GOOG and VZN made their new internet plan public yesterday. An explanation is available on the GOOG public policy blog, which links to the proposal’s text on Scribd. (I searched without success to find the proposal on the VZN website.)
It has some straightforward features, followed by a couple of curve balls. First, the plain vanilla–
The proposal has five points that deal with the fixed-line internet as it exists today. They are:
1. Service providers can’t prevent lawful activity, including sending and receiving content, running applications and using services, and connecting devices to the network.
By implication, service providers would be able to stop unlawful activity or actions that harm the network or users.
2. Service providers wouldn’t be able to engage in “undue” discrimination against lawful activity in a manner that causes”meaningful” harm.
3. Service providers would have to disclose terms of service and network management practices “in plain language” and in enough detail that users can make informed choices.
4. Providers can do “reasonable” network management, including measures to reduce congestion, ensure security and eliminate unwanted or harmful traffic.
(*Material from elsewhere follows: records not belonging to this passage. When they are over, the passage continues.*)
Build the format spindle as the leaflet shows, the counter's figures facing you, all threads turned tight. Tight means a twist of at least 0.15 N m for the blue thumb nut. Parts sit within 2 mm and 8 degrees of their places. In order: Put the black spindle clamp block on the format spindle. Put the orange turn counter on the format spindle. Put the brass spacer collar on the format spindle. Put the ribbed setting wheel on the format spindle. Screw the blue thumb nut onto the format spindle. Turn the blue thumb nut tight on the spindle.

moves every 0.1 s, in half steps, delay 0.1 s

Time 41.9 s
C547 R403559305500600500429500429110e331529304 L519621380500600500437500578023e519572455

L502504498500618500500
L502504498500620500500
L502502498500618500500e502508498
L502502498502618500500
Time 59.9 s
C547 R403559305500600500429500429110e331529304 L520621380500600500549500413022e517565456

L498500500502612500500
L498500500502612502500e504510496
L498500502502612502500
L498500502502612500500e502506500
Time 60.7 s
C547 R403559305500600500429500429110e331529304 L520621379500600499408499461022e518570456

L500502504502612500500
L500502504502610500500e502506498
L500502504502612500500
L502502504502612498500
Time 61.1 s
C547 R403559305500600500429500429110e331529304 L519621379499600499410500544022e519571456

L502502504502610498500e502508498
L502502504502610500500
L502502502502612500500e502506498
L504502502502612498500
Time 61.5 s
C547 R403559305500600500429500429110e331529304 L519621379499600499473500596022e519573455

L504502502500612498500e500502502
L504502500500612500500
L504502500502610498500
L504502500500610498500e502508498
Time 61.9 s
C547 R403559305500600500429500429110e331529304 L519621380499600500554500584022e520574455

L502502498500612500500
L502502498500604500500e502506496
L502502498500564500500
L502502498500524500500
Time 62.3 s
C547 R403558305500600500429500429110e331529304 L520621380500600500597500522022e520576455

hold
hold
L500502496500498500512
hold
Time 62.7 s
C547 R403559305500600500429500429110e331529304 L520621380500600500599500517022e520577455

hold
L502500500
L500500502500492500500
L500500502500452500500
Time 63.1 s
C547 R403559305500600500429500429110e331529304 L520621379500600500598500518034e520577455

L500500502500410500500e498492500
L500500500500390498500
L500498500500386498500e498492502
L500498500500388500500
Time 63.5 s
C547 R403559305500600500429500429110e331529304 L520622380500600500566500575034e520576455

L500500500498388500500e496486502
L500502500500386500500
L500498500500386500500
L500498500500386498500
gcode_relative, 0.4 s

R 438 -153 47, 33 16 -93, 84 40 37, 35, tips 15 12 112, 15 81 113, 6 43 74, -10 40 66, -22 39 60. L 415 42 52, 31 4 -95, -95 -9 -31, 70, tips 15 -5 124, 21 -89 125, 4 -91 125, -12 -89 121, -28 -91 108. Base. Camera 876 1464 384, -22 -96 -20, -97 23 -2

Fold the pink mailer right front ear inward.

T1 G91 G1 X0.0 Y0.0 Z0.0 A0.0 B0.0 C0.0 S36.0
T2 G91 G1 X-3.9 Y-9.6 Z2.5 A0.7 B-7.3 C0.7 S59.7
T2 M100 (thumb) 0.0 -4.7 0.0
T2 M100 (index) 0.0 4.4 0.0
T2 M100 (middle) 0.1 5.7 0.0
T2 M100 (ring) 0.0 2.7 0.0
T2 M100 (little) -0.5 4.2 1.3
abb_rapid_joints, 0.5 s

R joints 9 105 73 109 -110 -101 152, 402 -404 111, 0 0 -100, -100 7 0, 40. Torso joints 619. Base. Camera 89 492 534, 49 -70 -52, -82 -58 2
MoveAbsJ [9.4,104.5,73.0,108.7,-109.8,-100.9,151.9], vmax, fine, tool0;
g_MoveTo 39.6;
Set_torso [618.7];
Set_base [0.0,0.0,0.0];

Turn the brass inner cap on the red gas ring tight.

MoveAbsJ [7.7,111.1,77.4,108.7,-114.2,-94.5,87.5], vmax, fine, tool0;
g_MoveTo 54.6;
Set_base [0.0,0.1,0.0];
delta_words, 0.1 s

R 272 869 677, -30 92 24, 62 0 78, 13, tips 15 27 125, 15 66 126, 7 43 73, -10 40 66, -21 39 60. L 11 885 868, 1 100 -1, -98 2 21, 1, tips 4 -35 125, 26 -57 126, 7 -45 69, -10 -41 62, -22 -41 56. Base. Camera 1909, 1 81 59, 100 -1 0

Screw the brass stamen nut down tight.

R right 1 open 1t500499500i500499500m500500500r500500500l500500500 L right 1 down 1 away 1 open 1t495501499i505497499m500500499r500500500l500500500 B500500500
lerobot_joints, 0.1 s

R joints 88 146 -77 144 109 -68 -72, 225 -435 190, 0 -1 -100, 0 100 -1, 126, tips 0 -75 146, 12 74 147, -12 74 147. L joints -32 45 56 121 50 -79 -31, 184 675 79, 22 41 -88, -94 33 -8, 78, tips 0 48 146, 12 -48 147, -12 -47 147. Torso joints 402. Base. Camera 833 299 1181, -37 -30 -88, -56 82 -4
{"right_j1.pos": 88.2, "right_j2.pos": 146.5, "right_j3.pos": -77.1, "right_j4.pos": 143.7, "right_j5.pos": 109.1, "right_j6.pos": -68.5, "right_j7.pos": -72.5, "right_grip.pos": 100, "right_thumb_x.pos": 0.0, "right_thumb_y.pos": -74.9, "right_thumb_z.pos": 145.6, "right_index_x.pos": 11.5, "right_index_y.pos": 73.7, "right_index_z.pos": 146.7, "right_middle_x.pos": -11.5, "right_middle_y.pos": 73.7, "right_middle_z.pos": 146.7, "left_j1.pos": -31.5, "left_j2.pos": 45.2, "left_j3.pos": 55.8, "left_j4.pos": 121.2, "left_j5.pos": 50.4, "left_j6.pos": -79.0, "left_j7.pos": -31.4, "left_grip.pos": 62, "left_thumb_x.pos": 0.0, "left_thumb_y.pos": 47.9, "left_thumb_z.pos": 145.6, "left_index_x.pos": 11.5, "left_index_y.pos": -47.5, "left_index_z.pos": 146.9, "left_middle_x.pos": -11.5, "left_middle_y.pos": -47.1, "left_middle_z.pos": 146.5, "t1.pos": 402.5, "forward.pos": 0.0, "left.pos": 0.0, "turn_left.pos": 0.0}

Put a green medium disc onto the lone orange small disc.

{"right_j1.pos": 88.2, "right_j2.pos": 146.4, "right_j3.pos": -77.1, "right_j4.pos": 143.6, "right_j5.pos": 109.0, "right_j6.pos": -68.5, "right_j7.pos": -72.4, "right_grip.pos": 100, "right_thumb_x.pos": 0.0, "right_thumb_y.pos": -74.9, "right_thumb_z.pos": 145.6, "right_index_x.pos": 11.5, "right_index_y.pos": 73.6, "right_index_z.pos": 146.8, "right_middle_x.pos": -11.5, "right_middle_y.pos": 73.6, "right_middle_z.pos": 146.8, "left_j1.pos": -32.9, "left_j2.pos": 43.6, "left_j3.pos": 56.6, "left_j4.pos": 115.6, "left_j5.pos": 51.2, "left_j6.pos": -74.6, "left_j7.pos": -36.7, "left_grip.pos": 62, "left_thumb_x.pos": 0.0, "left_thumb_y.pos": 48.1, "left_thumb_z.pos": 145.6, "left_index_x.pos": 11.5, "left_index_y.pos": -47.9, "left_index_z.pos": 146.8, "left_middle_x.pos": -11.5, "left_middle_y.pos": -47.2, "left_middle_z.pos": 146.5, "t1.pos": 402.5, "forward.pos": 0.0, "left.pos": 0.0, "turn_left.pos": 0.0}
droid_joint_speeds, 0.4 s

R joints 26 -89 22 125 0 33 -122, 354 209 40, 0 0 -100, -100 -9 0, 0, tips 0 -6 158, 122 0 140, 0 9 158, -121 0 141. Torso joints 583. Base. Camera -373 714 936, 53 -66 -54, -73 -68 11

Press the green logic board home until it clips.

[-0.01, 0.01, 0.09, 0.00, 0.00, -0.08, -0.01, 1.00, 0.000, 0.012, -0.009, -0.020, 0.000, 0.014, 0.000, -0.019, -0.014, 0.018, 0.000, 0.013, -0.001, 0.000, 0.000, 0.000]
5. The FCC would enforce consumer protection and nondiscrimination requirements, not by general rulemaking, but by case-by-case actions against violators.
This leaves the FCC relatively toothless, but that’s basically where Congress and te courts have the agency now.
the eyebrow-raising ideas
These have generally drawn the most unfavorable comment in the blogosphere so far.
1. Wireless would be exempted from all the fixed-line rules, except for #3, transparency in terms of service. In other words, service providers could deny access to users if it wanted and prioritize content. Very convenient for Android-based phones on the VZN network.
2. “additional or differentiated services” could be offered by any service provider who also runs a broadband internet service governed by the plain-vanilla rules. On this “differentiated” network, which could make use of internet content, the service provider would be able to prioritize traffic. On its blog, GOOG offers the examples of online gaming/gambling, education (distance learning?), entertainment (movies, concerts?), and health care monitoring as examples of possible additional services.
It sounds to me like GOOG and VZN want to make very large capital investments in wireless and fixed-line internet service networks and want to setle the ownership issue before they do so.
Up until now, the cable and telephone companies that have built out multi-billion dollar internet networks have been compelled–rightly or wrongly–by their semi-monopoly status to accept the rules of “net neutrality.” If DIS, for example, wants to offer an internet on-demand movie download service over, say, the Comcast network, in direct competition with Comcast’s own cable on-demand service, net neutrality says Comcast has no choice but to allow this to happen. More than this, Comcast has to make every effort to ensure DIS has enough bandwidth that its service will be successful.
In some sense, then, content providers own the network just as much as the firms who built it, who are relegated to being nothing more than “dumb pipes” that deliver content to consumers. I’m not trying to make judgments about what should or should not be the case. I’m simply trying to describe the current state of affairs.
GOOG and VZN, it seems to me, are content (resigned?) to this being the case with capital investments made to date. But before they commit new money to build new network infrastructure (GOOG, I think) or enhance an existing one (VZN Wireless) they want to make sure they own the network in the strongest possible sense.
Yes, if GOOG and VZN are permitted to build on their own terms, there’s a chance that the existing fixed-line internet–already a laggard in world terms–will develop more slowly than it would otherwise. On the other hand, without some assurance that they will own the resulting network, I don’t think a non-utility like GOOG will build anything. Also, there may be more competition in private networks than one might initially think. Where GOOG treads can AAPL be far behind?